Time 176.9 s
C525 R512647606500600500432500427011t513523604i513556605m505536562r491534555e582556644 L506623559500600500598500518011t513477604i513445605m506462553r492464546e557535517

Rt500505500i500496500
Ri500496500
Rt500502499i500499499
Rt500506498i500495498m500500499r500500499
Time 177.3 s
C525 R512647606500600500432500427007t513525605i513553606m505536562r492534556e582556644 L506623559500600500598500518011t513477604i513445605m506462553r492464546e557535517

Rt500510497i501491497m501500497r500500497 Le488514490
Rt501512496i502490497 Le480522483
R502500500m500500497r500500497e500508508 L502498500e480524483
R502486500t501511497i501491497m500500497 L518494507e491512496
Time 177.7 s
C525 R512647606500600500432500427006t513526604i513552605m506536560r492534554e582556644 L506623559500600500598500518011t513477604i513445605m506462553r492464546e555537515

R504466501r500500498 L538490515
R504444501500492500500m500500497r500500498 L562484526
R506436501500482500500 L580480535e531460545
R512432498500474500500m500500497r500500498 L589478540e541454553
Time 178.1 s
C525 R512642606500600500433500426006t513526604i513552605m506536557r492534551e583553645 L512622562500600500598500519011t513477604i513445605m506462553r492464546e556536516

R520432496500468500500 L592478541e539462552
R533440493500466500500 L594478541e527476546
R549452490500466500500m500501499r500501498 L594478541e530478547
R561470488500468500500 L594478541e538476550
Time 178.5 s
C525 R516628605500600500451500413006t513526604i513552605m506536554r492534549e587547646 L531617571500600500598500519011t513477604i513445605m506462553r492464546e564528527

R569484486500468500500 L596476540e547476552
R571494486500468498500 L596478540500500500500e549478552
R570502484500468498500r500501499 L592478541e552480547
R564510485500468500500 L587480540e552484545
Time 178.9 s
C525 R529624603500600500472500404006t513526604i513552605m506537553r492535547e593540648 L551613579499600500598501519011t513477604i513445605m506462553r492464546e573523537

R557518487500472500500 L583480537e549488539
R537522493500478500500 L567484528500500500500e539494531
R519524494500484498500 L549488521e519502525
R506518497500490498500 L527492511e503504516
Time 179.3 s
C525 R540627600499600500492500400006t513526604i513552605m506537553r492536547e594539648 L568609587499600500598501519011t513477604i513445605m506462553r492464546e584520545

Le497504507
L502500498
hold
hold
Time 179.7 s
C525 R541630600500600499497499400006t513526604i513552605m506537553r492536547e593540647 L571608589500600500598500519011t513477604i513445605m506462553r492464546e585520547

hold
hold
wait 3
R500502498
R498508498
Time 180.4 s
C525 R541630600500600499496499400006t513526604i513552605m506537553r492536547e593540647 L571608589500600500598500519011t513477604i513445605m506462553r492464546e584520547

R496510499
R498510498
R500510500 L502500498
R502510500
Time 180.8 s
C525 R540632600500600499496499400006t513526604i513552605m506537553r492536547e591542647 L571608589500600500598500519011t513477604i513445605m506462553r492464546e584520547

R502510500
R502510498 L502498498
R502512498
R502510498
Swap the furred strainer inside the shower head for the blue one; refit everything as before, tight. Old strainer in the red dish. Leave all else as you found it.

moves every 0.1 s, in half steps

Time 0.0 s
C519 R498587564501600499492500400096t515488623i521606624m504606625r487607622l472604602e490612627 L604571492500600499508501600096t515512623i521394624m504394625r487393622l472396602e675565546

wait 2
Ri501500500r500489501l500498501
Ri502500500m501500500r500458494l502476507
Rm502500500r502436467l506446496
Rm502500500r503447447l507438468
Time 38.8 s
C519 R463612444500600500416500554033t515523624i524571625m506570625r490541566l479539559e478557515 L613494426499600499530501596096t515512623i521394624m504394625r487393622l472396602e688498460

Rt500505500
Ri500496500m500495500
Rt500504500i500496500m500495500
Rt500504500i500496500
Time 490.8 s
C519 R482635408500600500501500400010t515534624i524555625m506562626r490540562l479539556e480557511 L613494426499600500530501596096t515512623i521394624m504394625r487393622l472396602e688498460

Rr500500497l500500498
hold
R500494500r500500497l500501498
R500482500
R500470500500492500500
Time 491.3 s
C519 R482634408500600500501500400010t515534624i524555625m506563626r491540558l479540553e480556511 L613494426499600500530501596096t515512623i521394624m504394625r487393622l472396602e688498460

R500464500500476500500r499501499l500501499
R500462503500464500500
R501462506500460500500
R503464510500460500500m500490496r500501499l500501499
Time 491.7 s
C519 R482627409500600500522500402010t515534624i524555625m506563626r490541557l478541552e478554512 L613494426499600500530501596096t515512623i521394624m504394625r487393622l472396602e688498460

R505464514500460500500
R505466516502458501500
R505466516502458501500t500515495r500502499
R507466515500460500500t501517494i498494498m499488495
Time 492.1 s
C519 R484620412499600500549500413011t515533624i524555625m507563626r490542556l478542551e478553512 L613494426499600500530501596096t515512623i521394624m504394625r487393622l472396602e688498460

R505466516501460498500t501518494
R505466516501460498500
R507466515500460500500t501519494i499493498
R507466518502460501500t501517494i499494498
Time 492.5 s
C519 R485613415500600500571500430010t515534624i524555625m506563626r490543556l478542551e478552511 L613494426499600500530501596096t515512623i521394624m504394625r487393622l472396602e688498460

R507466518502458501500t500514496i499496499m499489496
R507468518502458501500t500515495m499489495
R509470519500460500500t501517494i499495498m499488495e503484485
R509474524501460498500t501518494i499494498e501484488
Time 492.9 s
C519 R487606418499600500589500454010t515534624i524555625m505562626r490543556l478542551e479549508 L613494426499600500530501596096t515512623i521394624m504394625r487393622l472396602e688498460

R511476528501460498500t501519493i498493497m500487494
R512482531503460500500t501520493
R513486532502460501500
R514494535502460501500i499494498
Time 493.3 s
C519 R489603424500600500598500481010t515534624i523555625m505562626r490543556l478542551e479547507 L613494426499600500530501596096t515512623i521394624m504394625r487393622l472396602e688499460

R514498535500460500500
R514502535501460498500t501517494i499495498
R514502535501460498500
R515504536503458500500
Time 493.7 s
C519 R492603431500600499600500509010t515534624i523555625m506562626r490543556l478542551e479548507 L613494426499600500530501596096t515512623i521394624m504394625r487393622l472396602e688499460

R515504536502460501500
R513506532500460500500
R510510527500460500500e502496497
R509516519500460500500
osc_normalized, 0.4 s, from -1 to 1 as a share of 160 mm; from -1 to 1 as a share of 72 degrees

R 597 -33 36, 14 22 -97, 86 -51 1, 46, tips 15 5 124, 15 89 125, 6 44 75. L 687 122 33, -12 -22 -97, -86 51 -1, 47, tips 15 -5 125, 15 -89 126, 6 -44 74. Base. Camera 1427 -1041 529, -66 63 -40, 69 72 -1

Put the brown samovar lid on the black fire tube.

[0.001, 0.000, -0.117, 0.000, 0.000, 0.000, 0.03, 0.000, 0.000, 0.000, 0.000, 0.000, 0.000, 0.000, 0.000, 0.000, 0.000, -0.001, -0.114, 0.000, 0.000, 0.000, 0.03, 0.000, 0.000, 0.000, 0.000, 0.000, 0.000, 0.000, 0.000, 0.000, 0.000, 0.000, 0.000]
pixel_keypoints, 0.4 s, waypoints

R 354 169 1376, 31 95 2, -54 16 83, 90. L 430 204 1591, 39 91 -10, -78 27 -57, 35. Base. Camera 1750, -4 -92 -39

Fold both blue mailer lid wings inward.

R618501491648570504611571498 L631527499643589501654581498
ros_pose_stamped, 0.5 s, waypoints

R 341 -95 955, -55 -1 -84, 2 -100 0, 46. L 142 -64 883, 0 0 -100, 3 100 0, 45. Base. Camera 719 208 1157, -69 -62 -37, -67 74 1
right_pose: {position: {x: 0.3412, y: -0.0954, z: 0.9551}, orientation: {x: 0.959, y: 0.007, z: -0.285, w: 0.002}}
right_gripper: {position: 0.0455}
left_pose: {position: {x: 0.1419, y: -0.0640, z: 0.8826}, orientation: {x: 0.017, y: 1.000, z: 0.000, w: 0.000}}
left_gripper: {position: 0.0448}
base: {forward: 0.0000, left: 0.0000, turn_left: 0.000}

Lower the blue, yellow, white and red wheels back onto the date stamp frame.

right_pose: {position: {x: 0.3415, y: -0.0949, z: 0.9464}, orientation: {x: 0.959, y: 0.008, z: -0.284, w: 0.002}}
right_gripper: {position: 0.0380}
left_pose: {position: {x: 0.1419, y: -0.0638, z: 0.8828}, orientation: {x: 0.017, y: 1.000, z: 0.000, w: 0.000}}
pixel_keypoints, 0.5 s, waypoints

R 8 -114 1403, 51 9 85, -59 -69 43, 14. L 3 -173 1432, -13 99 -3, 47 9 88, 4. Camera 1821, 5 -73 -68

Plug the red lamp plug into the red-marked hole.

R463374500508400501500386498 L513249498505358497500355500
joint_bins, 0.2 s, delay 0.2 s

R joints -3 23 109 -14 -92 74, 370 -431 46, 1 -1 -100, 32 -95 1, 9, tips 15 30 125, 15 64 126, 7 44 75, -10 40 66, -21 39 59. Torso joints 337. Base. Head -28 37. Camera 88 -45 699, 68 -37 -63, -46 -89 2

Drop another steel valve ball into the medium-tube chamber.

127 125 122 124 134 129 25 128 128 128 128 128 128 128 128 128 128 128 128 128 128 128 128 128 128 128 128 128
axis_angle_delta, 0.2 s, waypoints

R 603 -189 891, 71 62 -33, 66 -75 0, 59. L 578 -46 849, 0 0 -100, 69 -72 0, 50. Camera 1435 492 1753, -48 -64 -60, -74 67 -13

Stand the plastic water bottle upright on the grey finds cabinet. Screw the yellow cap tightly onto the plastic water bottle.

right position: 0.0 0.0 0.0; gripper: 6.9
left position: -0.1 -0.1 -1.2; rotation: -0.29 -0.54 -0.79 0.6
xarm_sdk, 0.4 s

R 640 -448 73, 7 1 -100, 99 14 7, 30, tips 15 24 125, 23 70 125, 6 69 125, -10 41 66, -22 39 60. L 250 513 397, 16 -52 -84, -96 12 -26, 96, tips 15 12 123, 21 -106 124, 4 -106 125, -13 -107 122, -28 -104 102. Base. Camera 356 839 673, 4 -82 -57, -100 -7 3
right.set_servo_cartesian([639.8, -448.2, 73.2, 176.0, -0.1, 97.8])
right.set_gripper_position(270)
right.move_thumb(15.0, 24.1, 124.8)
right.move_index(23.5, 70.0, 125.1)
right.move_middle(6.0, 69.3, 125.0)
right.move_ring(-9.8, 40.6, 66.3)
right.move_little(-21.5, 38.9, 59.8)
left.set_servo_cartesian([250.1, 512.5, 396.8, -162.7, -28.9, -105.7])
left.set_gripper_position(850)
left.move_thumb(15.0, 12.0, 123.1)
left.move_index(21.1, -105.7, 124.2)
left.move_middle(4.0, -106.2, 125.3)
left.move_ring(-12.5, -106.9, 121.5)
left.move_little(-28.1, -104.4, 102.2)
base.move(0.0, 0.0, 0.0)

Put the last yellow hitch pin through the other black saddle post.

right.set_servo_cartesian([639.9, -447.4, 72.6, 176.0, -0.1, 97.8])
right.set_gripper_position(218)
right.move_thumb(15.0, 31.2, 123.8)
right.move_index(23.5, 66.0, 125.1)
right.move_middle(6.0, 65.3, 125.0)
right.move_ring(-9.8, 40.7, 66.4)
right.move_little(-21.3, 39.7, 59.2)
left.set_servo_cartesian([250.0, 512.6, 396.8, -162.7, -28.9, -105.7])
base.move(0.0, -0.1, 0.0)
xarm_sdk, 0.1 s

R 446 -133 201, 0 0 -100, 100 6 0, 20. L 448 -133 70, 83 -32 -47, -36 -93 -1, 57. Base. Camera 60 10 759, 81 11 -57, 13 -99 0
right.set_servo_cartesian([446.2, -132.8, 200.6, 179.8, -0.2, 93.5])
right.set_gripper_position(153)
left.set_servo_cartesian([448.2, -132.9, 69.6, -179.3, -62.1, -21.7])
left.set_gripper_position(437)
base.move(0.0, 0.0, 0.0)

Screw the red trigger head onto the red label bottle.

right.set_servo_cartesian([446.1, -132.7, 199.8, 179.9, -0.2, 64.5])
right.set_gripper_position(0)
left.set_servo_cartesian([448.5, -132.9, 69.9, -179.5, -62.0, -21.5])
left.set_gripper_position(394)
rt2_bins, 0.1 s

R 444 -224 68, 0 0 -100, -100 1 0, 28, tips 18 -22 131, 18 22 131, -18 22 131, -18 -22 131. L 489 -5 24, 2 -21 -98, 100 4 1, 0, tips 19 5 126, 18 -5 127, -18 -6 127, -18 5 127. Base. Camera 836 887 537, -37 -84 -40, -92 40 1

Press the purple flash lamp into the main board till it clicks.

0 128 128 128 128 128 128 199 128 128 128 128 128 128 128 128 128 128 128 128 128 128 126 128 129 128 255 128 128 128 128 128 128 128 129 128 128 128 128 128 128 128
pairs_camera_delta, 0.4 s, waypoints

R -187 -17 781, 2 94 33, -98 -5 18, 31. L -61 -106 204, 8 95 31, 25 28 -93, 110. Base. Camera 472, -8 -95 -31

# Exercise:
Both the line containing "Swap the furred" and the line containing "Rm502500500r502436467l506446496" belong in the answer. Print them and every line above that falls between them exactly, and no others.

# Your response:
Swap the furred strainer inside the shower head for the blue one; refit everything as before, tight. Old strainer in the red dish. Leave all else as you found it.

moves every 0.1 s, in half steps

Time 0.0 s
C519 R498587564501600499492500400096t515488623i521606624m504606625r487607622l472604602e490612627 L604571492500600499508501600096t515512623i521394624m504394625r487393622l472396602e675565546

wait 2
Ri501500500r500489501l500498501
Ri502500500m501500500r500458494l502476507
Rm502500500r502436467l506446496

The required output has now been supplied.